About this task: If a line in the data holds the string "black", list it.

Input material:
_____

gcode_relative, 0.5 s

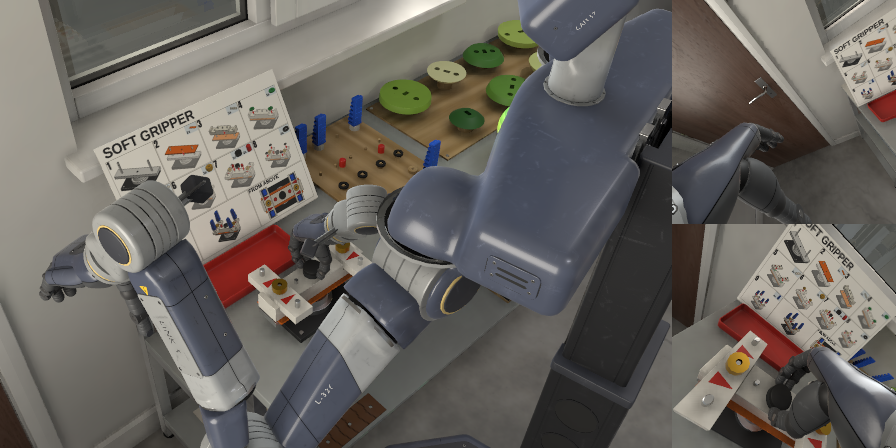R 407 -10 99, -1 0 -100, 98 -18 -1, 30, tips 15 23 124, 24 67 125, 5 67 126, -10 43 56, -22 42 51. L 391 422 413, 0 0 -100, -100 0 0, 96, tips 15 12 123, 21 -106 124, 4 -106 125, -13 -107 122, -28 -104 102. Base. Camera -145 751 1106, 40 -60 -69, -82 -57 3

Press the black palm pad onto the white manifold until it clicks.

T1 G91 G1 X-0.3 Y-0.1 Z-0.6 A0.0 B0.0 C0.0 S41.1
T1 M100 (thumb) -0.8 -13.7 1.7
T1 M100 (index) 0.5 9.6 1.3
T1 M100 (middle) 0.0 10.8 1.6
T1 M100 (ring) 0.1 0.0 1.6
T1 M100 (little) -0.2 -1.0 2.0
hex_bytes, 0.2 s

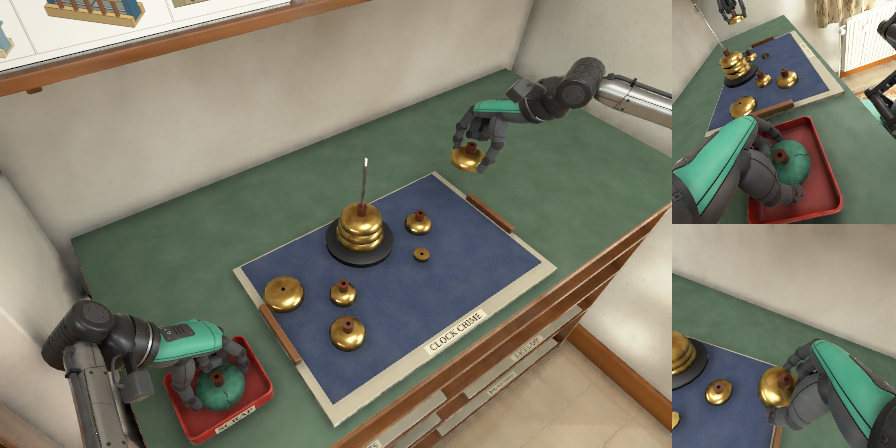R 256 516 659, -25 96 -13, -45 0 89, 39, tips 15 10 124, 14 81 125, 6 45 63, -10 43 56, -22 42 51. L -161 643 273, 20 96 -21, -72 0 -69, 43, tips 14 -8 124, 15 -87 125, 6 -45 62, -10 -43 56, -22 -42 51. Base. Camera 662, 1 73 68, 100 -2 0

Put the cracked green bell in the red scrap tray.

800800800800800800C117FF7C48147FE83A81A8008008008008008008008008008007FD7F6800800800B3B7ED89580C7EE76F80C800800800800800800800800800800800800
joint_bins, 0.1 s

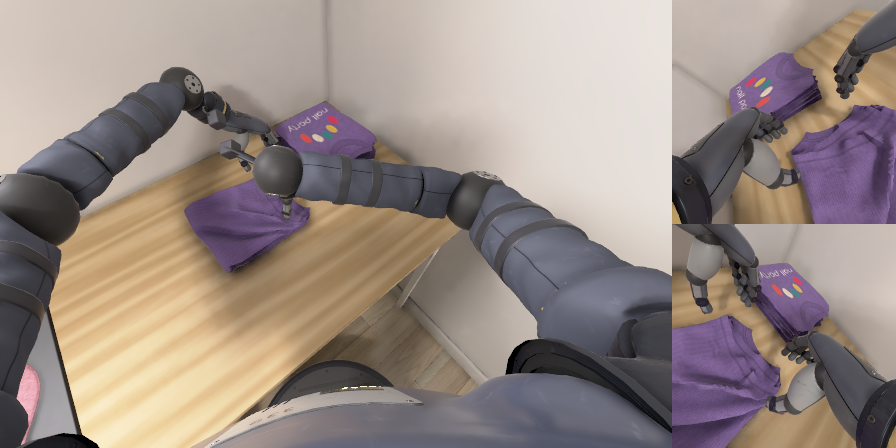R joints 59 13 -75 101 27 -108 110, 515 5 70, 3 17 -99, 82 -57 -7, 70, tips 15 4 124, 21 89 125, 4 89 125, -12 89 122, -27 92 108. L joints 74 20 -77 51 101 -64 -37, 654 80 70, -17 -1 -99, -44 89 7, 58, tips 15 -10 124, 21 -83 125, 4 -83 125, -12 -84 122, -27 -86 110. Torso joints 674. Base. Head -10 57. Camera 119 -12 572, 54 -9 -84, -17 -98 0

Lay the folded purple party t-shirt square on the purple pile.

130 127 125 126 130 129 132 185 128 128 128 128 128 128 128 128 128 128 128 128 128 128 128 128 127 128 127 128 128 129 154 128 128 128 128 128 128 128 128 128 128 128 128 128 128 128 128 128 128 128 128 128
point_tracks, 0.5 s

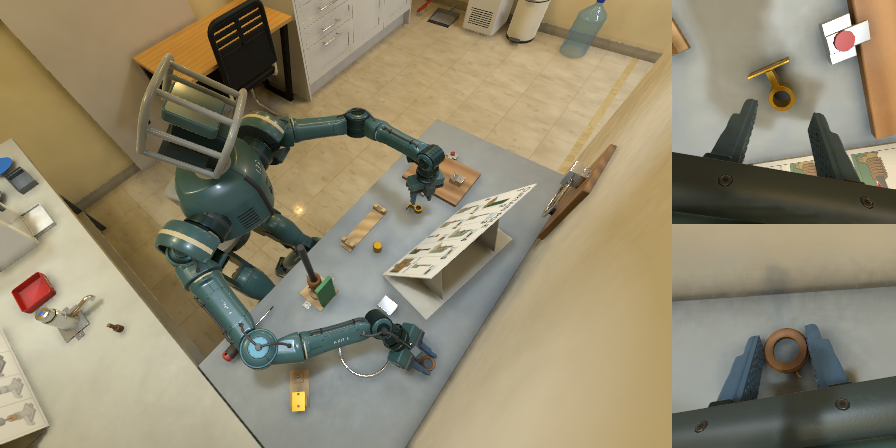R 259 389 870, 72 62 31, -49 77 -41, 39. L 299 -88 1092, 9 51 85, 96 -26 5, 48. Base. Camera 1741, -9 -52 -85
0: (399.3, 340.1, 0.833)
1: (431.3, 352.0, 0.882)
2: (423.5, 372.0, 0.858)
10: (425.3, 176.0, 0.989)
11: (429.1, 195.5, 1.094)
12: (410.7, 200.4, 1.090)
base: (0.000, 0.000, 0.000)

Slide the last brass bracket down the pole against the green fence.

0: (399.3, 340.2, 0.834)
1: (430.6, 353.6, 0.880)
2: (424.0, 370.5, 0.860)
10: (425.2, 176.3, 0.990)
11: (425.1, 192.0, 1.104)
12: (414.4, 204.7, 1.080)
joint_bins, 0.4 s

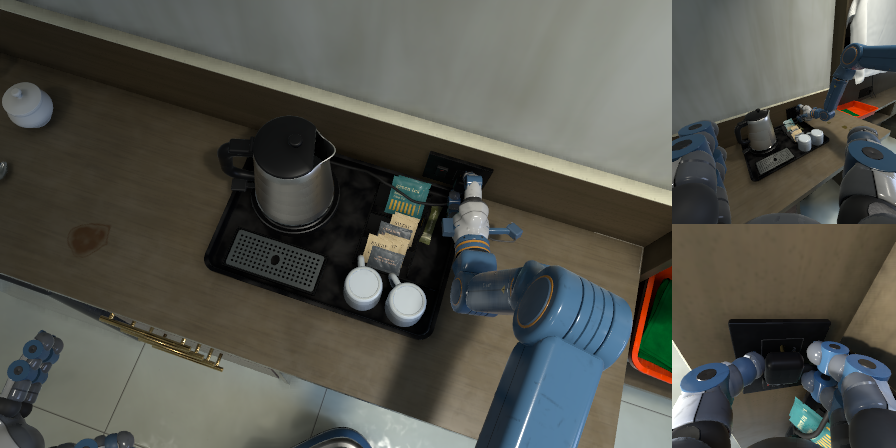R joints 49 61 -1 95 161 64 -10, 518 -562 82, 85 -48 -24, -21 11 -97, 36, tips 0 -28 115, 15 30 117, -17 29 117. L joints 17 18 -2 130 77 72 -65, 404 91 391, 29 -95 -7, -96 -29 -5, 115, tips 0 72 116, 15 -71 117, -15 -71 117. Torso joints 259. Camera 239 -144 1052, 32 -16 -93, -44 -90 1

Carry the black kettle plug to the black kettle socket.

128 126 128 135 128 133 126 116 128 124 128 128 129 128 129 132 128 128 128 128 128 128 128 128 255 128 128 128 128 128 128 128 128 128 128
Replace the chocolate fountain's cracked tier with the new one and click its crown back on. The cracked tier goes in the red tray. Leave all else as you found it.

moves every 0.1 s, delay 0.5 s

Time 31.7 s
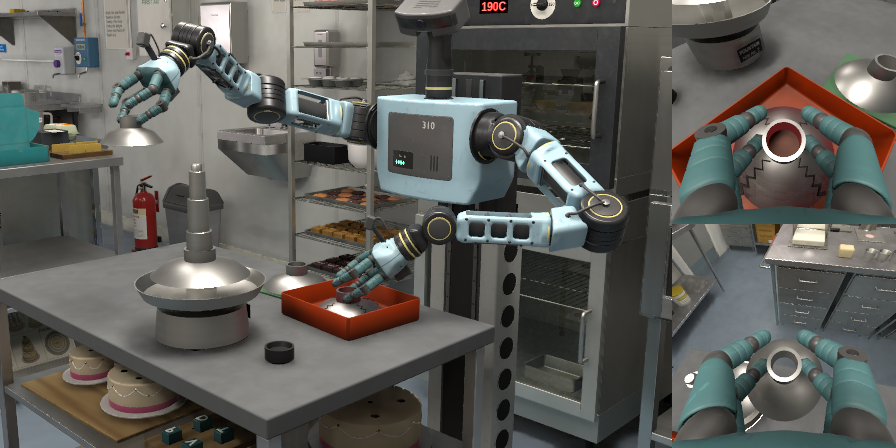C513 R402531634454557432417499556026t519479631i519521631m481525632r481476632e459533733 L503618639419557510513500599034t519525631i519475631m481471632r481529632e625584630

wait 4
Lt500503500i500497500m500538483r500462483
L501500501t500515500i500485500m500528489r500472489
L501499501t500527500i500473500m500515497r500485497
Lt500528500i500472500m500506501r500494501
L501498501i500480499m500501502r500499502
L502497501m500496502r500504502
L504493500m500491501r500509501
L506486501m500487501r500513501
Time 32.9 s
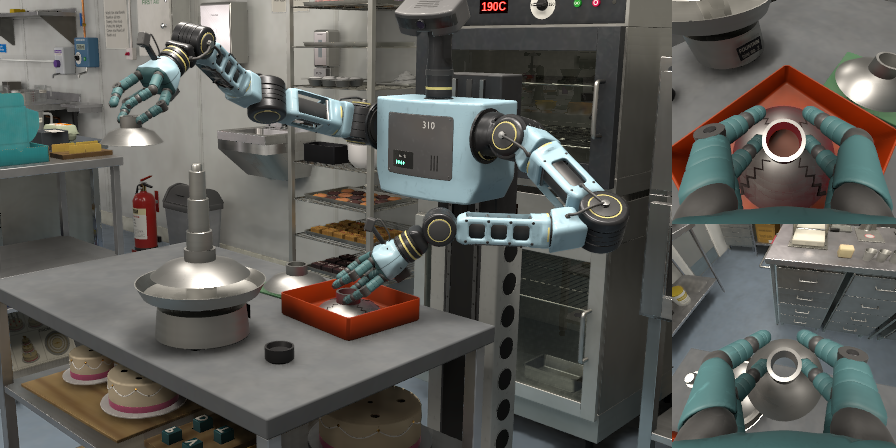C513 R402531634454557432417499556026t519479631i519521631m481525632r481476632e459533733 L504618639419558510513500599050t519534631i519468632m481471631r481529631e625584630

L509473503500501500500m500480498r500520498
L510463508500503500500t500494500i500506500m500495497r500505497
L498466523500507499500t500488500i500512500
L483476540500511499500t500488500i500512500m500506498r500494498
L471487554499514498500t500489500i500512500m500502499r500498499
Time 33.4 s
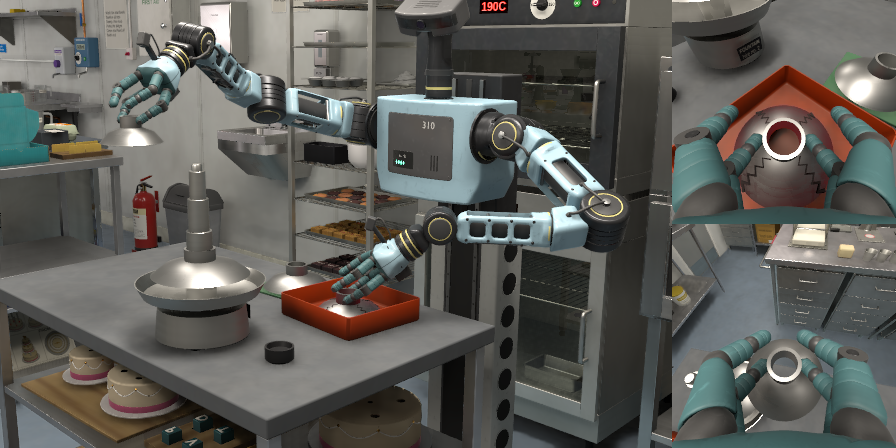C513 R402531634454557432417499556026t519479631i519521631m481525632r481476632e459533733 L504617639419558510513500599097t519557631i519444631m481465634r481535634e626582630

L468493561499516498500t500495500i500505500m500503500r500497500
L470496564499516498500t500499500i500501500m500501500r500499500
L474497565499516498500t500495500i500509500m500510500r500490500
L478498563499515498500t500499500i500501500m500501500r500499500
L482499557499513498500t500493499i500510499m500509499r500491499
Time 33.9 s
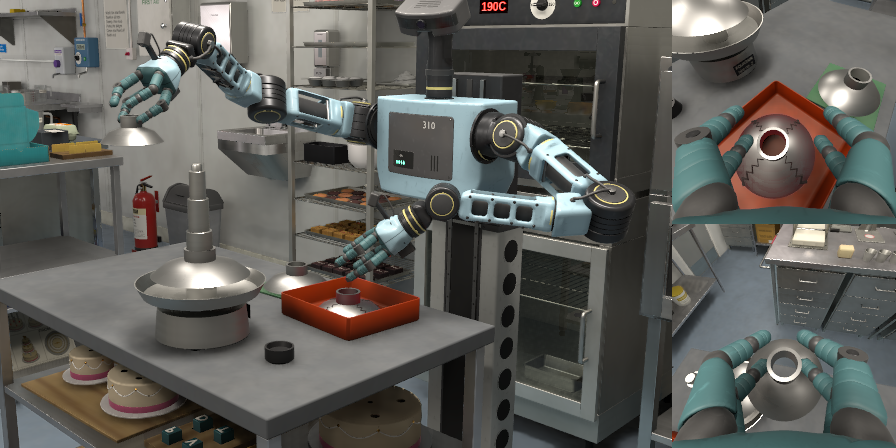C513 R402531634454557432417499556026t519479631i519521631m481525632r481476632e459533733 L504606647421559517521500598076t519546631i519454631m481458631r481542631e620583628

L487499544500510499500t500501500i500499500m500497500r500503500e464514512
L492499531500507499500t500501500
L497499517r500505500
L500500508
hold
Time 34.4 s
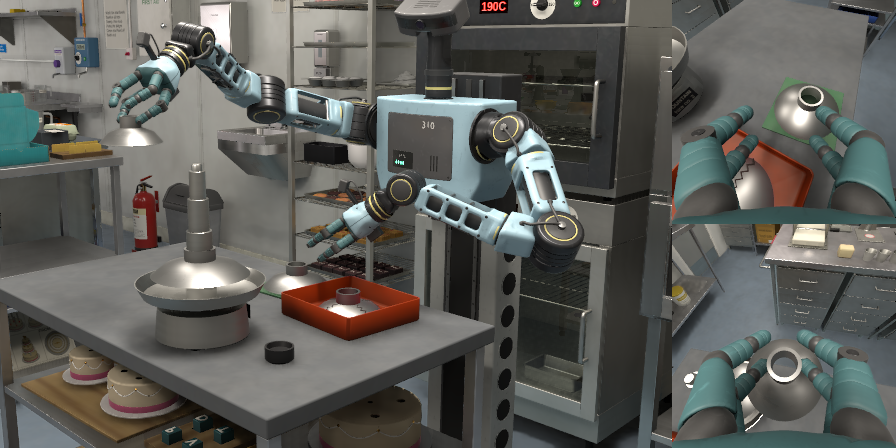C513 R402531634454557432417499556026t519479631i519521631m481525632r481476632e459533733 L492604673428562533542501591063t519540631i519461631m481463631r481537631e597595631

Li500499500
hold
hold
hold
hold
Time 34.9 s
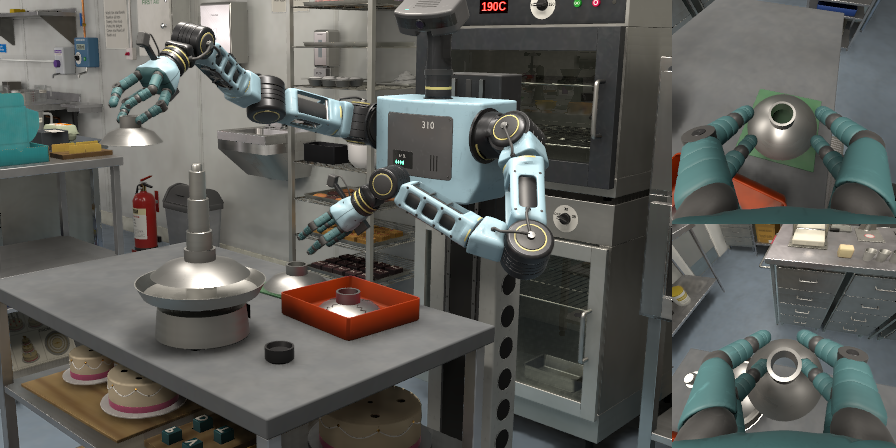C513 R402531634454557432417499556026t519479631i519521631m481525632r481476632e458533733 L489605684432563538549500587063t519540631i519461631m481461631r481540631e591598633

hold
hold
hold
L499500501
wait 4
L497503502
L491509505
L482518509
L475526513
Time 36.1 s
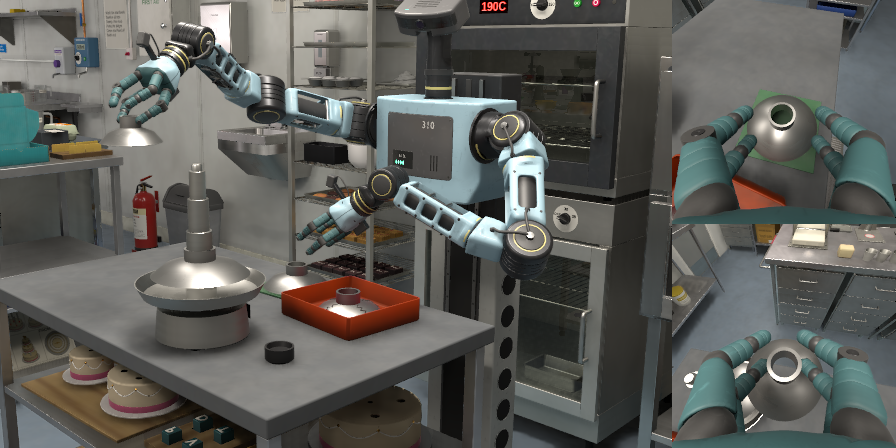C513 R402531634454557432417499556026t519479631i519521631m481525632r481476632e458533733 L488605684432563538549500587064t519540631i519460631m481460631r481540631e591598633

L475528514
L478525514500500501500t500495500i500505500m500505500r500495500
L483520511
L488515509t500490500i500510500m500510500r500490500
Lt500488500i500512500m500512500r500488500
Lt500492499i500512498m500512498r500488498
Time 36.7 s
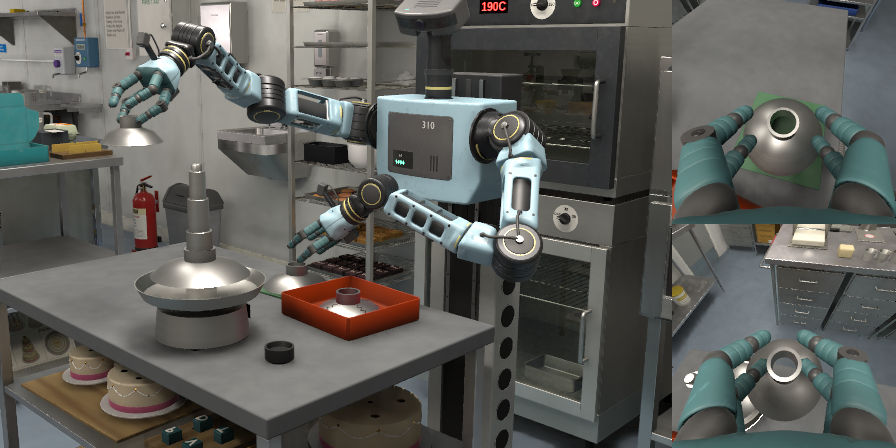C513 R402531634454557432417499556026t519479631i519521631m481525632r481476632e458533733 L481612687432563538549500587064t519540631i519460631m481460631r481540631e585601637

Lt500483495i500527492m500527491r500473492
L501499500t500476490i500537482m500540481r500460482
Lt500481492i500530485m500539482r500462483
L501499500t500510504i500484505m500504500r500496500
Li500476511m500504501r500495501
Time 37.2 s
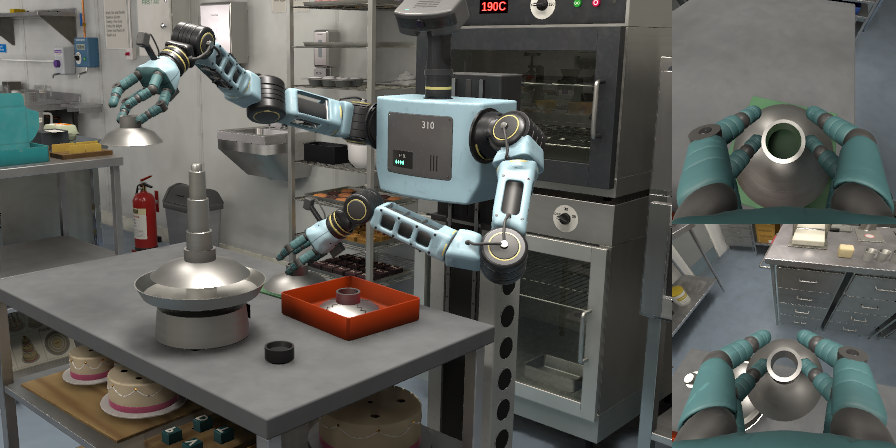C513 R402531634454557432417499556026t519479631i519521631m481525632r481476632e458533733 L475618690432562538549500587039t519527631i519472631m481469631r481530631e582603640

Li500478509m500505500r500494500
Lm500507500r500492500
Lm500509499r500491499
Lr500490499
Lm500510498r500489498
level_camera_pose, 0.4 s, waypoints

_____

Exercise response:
Press the black palm pad onto the white manifold until it clicks.
Carry the black kettle plug to the black kettle socket.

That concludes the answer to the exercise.